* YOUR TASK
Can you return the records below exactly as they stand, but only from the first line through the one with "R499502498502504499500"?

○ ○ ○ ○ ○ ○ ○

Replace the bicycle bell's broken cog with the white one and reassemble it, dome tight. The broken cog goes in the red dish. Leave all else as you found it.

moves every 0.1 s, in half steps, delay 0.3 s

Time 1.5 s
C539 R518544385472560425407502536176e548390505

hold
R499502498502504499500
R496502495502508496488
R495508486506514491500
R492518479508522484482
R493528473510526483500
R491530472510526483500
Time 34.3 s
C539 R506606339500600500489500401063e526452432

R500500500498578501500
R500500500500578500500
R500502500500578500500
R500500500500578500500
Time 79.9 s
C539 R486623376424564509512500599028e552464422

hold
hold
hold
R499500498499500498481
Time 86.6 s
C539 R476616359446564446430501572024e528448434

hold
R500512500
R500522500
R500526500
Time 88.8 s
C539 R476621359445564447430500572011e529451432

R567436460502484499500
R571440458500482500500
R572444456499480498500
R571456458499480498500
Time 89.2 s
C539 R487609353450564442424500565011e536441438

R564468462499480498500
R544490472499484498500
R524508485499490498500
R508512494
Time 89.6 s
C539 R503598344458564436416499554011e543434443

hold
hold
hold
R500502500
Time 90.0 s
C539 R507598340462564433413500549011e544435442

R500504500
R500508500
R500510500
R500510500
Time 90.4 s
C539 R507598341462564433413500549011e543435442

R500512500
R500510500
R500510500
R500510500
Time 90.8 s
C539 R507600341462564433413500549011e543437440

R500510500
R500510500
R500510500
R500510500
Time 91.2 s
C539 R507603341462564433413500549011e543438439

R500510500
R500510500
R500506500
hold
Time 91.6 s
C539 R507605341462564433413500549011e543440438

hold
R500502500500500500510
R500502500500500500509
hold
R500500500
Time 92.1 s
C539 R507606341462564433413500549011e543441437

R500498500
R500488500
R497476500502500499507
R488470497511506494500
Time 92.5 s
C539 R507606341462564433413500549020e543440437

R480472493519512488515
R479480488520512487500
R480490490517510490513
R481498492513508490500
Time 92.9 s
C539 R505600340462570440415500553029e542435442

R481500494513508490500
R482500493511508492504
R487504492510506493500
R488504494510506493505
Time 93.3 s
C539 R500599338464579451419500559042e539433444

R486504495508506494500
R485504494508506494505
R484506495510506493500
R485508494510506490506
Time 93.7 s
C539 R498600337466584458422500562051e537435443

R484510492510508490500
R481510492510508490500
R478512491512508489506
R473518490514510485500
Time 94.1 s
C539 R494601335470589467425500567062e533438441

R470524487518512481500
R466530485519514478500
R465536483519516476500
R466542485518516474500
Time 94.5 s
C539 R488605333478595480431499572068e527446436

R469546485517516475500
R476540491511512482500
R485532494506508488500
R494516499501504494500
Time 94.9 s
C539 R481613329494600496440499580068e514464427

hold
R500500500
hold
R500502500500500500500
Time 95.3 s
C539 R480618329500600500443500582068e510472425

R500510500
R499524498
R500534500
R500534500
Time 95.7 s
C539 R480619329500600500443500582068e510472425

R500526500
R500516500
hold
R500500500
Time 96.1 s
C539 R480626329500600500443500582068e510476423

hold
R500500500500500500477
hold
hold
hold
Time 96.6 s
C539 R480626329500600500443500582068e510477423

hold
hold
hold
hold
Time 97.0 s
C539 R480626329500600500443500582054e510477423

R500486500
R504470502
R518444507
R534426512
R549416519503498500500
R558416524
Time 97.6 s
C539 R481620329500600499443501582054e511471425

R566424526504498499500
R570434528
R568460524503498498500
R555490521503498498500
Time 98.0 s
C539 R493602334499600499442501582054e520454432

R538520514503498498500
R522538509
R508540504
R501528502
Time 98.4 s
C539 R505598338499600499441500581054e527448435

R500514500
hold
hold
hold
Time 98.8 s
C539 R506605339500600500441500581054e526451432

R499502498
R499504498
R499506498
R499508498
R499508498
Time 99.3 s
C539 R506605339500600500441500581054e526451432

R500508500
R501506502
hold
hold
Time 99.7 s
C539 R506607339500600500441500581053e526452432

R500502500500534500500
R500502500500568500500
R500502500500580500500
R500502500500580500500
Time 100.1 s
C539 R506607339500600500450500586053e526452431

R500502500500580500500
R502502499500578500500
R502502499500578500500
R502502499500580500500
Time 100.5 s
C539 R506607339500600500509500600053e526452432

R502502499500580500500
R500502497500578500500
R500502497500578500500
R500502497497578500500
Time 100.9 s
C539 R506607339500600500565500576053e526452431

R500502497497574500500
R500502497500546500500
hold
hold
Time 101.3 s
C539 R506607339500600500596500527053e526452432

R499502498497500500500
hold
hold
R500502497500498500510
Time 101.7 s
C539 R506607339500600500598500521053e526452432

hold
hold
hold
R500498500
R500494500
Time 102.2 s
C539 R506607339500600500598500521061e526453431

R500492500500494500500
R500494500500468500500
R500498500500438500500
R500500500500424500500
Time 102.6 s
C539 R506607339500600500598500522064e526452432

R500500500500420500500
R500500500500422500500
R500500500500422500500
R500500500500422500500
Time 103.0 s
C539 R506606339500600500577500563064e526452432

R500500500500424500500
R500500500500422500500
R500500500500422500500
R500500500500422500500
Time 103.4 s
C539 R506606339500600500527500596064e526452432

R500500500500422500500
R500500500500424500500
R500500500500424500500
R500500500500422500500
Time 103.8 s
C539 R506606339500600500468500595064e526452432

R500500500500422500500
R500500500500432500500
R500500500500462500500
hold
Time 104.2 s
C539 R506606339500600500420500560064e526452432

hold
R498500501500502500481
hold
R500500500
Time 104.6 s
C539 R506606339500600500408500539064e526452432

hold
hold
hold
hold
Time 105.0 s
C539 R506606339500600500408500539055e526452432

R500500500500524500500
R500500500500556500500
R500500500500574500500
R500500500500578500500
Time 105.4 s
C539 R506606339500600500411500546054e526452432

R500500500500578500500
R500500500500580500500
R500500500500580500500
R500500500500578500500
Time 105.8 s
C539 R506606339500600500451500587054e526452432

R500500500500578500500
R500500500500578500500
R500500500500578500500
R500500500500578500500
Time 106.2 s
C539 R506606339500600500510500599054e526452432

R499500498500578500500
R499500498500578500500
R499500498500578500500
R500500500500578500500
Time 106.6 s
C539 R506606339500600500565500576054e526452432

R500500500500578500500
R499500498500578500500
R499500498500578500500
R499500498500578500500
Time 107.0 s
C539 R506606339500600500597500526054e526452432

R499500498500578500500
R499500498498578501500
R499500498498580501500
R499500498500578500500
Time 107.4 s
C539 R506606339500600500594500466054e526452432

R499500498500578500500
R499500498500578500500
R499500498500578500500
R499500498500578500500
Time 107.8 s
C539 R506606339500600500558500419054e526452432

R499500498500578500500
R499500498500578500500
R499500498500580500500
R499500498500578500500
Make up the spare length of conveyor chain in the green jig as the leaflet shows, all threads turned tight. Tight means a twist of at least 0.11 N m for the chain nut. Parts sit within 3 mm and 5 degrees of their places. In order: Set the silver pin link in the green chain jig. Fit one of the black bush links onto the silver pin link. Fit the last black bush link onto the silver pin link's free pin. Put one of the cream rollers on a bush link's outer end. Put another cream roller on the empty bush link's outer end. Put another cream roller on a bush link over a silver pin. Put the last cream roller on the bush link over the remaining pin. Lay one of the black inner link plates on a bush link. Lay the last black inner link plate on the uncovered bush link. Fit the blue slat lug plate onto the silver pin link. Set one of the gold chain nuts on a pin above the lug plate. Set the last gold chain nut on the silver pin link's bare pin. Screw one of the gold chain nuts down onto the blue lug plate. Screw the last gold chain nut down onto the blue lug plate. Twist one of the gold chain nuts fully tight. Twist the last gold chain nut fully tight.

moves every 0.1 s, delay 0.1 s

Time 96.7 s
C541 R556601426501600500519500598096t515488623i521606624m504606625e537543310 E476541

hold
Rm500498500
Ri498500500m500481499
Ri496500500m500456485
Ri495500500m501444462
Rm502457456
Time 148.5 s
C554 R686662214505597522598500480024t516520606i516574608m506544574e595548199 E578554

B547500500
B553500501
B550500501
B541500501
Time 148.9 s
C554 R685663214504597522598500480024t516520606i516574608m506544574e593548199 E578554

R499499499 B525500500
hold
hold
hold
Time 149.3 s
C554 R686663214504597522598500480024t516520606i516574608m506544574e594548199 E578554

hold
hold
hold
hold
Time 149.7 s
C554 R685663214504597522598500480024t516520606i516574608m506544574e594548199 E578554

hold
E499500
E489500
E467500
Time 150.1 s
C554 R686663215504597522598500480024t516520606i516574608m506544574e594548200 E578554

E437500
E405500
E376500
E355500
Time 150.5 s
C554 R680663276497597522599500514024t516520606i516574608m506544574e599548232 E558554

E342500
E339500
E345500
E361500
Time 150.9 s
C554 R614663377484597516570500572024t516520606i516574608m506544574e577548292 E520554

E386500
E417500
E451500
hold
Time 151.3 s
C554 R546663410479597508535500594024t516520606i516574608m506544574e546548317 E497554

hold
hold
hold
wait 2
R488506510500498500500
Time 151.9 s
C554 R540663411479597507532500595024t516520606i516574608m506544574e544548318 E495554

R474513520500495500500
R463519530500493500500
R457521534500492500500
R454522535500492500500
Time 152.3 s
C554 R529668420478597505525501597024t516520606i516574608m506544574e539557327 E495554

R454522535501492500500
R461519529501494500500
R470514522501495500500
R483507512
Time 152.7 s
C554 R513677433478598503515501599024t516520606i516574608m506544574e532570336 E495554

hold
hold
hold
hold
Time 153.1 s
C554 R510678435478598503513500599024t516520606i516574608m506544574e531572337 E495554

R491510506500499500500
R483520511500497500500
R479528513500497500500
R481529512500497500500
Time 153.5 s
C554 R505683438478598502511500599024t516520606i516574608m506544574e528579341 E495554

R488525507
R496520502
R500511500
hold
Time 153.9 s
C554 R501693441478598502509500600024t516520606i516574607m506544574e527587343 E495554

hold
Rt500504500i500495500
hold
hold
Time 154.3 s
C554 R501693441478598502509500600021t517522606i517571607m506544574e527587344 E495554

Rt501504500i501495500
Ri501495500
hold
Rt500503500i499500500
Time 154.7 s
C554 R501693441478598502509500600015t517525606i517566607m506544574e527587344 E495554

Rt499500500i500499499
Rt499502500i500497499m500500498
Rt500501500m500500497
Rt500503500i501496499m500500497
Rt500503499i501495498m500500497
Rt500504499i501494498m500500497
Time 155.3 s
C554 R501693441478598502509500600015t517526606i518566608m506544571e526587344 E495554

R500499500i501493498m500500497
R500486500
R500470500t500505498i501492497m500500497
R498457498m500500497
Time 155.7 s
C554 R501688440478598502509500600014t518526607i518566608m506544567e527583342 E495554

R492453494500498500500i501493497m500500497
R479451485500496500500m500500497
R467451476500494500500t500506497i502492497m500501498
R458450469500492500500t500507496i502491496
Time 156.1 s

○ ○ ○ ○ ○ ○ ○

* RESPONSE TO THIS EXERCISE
Replace the bicycle bell's broken cog with the white one and reassemble it, dome tight. The broken cog goes in the red dish. Leave all else as you found it.

moves every 0.1 s, in half steps, delay 0.3 s

Time 1.5 s
C539 R518544385472560425407502536176e548390505

hold
R499502498502504499500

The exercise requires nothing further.